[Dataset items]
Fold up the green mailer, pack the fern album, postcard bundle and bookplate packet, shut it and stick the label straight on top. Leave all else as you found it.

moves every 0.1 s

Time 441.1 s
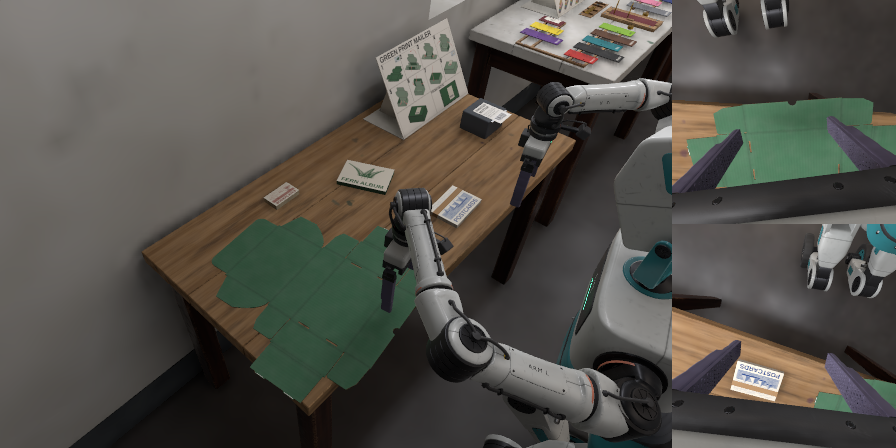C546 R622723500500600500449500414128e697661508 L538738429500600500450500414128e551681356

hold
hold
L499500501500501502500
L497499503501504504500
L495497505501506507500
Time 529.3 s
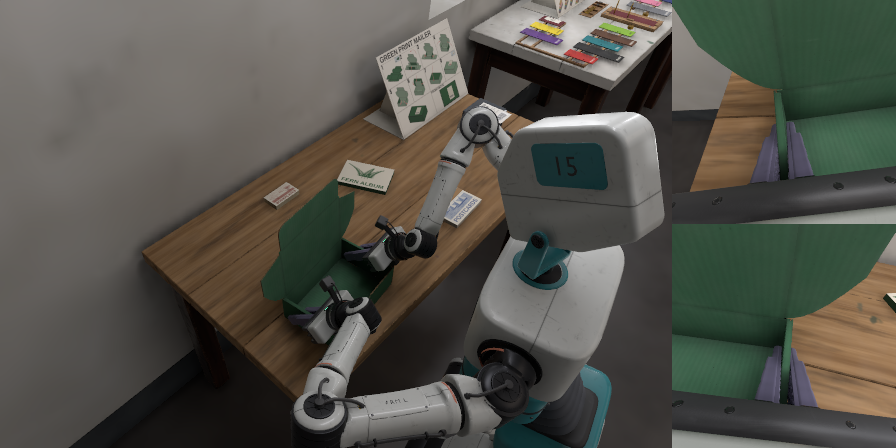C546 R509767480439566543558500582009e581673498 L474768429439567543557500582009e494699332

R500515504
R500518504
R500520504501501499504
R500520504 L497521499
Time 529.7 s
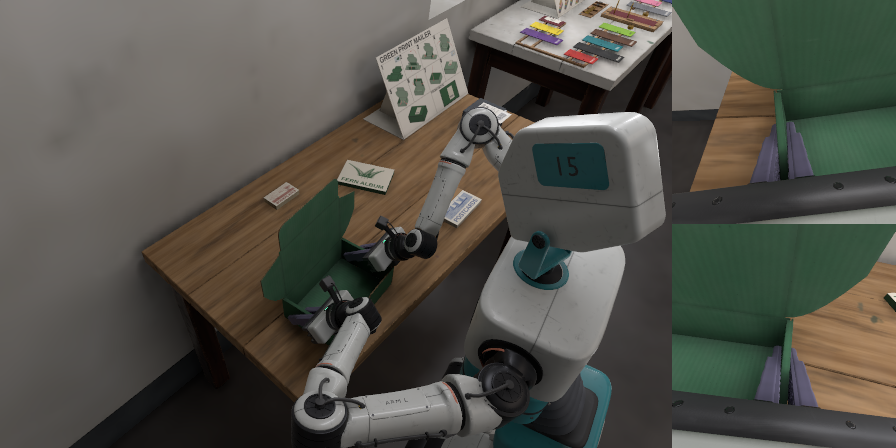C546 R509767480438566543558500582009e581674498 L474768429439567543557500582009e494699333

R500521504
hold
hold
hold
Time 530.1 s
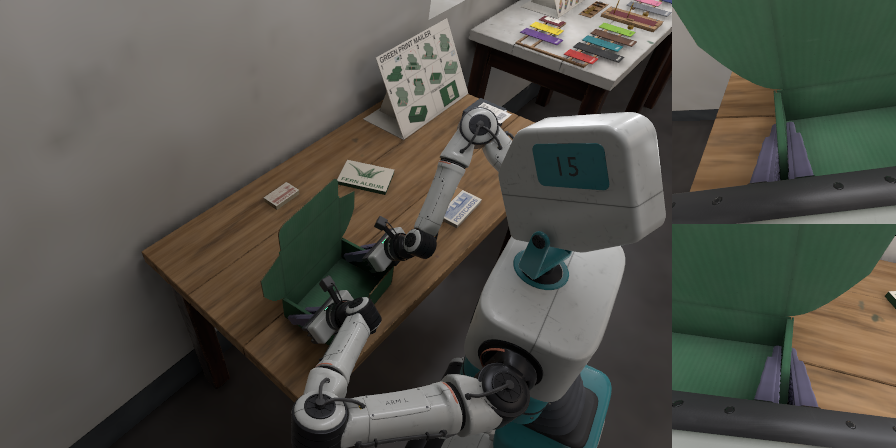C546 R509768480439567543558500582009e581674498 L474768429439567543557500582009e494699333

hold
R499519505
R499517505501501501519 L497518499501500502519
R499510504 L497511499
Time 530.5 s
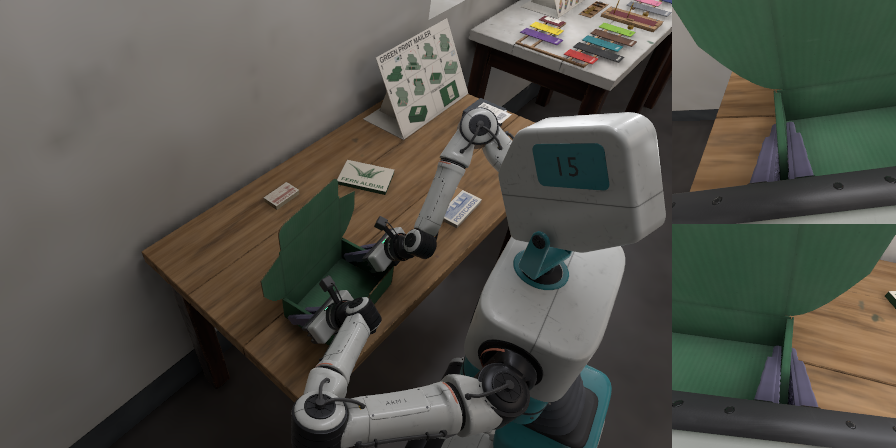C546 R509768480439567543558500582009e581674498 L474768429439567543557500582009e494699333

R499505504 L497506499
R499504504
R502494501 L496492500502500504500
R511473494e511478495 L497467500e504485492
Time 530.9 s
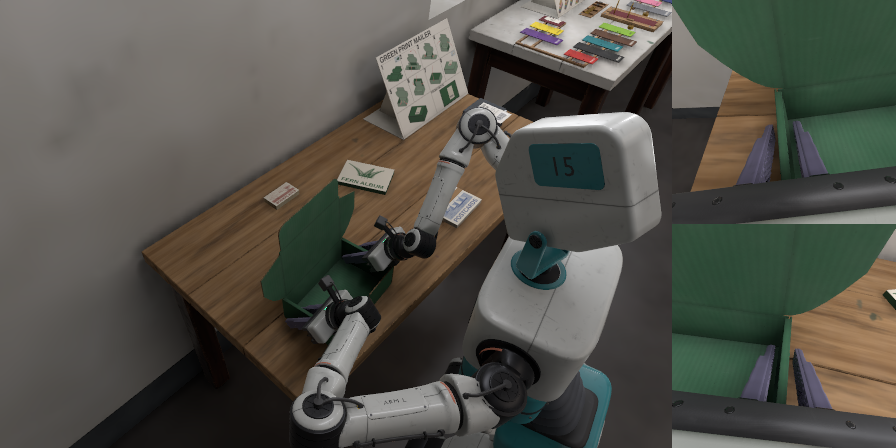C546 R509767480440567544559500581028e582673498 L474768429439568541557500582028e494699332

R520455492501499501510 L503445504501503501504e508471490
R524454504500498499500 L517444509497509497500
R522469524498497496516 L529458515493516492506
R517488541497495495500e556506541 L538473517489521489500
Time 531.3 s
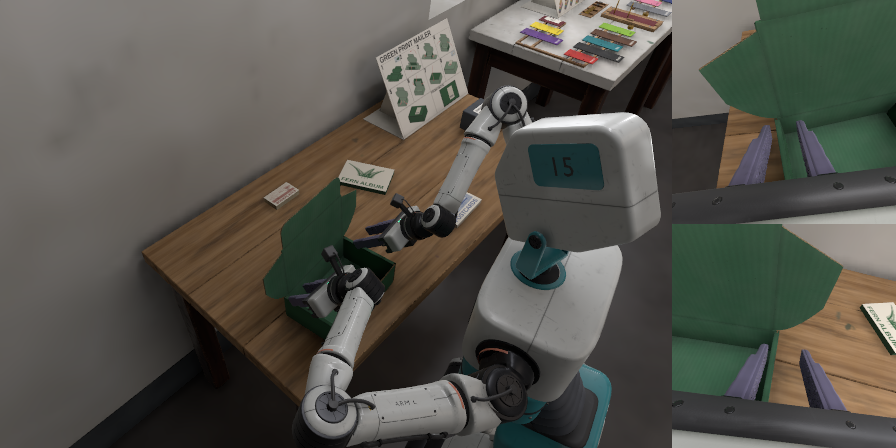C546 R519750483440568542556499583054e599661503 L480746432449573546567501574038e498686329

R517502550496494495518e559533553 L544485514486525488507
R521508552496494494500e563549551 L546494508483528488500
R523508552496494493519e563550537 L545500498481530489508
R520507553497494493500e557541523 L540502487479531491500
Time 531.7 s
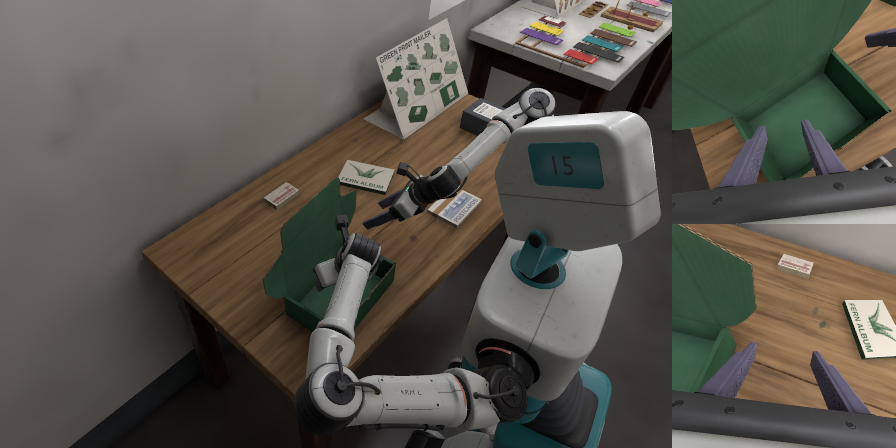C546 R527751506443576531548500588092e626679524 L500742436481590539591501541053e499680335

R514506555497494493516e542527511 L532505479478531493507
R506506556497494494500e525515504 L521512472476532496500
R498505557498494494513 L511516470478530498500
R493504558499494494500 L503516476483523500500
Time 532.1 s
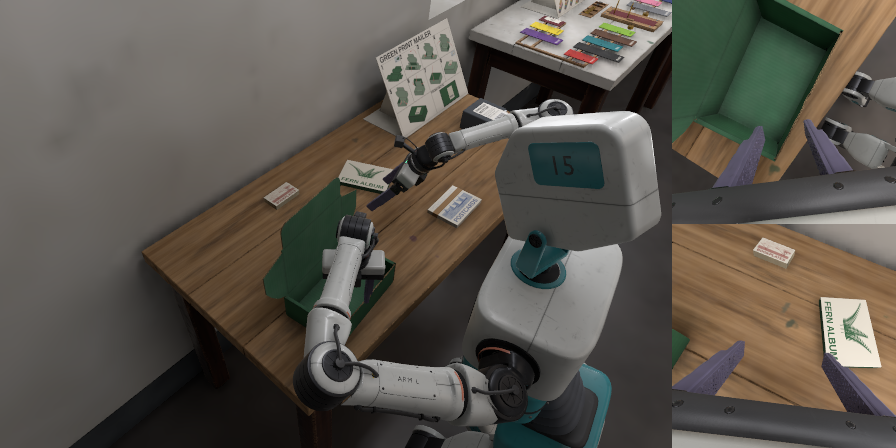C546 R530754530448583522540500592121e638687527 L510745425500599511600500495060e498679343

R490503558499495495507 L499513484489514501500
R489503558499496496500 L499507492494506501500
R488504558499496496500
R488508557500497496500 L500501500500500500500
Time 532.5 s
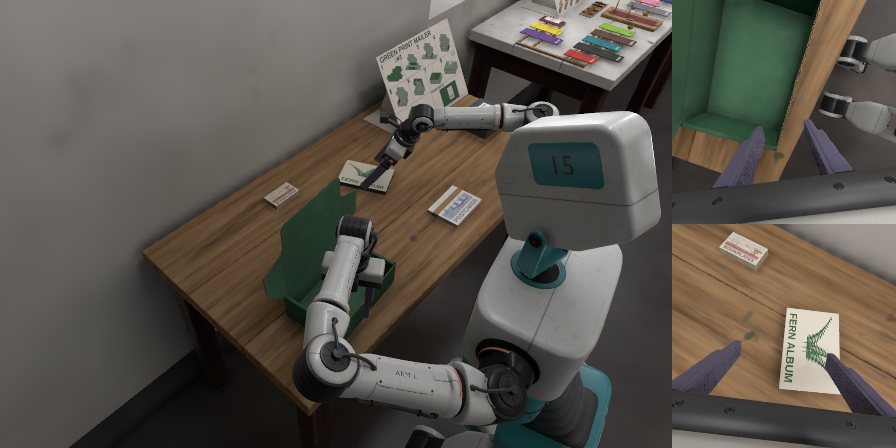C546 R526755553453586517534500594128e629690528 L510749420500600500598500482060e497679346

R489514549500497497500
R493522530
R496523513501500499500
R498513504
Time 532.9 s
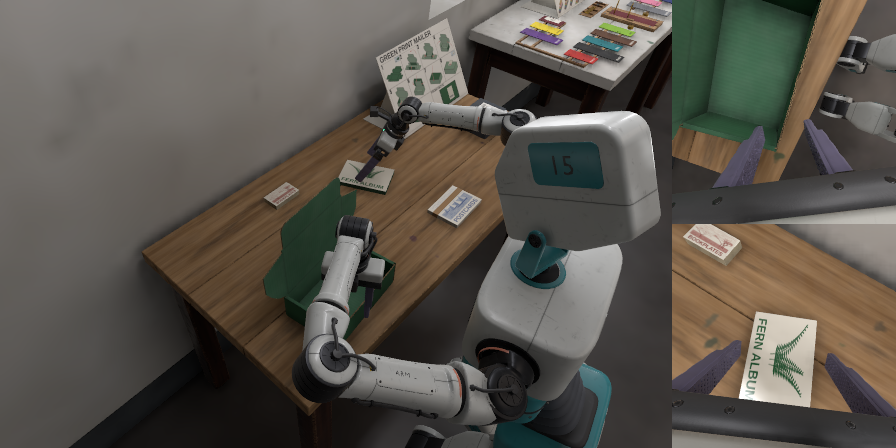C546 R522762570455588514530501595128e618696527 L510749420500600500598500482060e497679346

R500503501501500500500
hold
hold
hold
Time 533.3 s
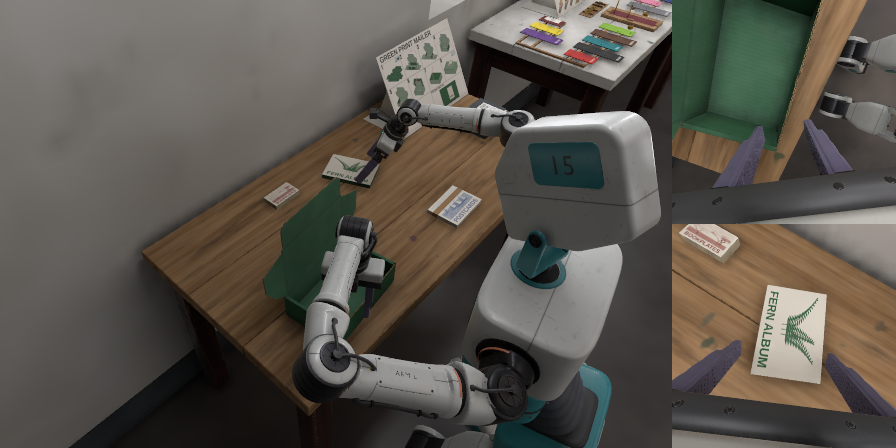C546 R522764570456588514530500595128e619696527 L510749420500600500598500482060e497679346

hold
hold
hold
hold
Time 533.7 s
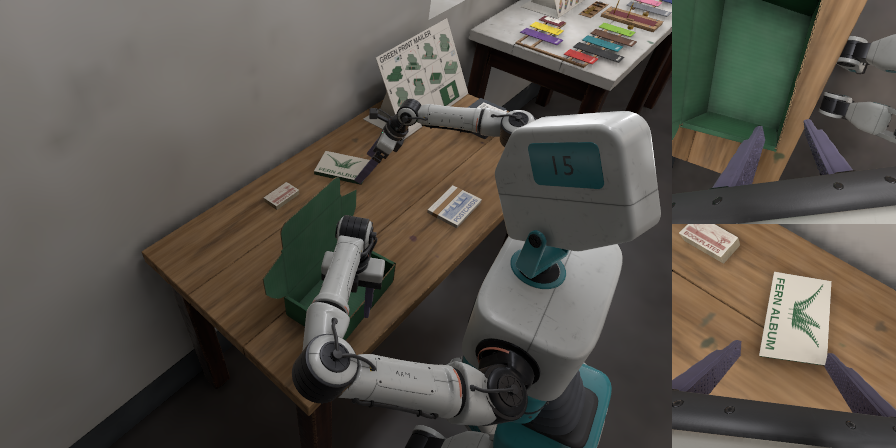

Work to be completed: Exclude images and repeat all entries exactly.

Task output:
Fold up the green mailer, pack the fern album, postcard bundle and bookplate packet, shut it and stick the label straight on top. Leave all else as you found it.

moves every 0.1 s

Time 441.1 s
C546 R622723500500600500449500414128e697661508 L538738429500600500450500414128e551681356

hold
hold
L499500501500501502500
L497499503501504504500
L495497505501506507500
Time 529.3 s
C546 R509767480439566543558500582009e581673498 L474768429439567543557500582009e494699332

R500515504
R500518504
R500520504501501499504
R500520504 L497521499
Time 529.7 s
C546 R509767480438566543558500582009e581674498 L474768429439567543557500582009e494699333

R500521504
hold
hold
hold
Time 530.1 s
C546 R509768480439567543558500582009e581674498 L474768429439567543557500582009e494699333

hold
R499519505
R499517505501501501519 L497518499501500502519
R499510504 L497511499
Time 530.5 s
C546 R509768480439567543558500582009e581674498 L474768429439567543557500582009e494699333

R499505504 L497506499
R499504504
R502494501 L496492500502500504500
R511473494e511478495 L497467500e504485492
Time 530.9 s
C546 R509767480440567544559500581028e582673498 L474768429439568541557500582028e494699332

R520455492501499501510 L503445504501503501504e508471490
R524454504500498499500 L517444509497509497500
R522469524498497496516 L529458515493516492506
R517488541497495495500e556506541 L538473517489521489500
Time 531.3 s
C546 R519750483440568542556499583054e599661503 L480746432449573546567501574038e498686329

R517502550496494495518e559533553 L544485514486525488507
R521508552496494494500e563549551 L546494508483528488500
R523508552496494493519e563550537 L545500498481530489508
R520507553497494493500e557541523 L540502487479531491500
Time 531.7 s
C546 R527751506443576531548500588092e626679524 L500742436481590539591501541053e499680335

R514506555497494493516e542527511 L532505479478531493507
R506506556497494494500e525515504 L521512472476532496500
R498505557498494494513 L511516470478530498500
R493504558499494494500 L503516476483523500500
Time 532.1 s
C546 R530754530448583522540500592121e638687527 L510745425500599511600500495060e498679343

R490503558499495495507 L499513484489514501500
R489503558499496496500 L499507492494506501500
R488504558499496496500
R488508557500497496500 L500501500500500500500
Time 532.5 s
C546 R526755553453586517534500594128e629690528 L510749420500600500598500482060e497679346

R489514549500497497500
R493522530
R496523513501500499500
R498513504
Time 532.9 s
C546 R522762570455588514530501595128e618696527 L510749420500600500598500482060e497679346

R500503501501500500500
hold
hold
hold
Time 533.3 s
C546 R522764570456588514530500595128e619696527 L510749420500600500598500482060e497679346

hold
hold
hold
hold
Time 533.7 s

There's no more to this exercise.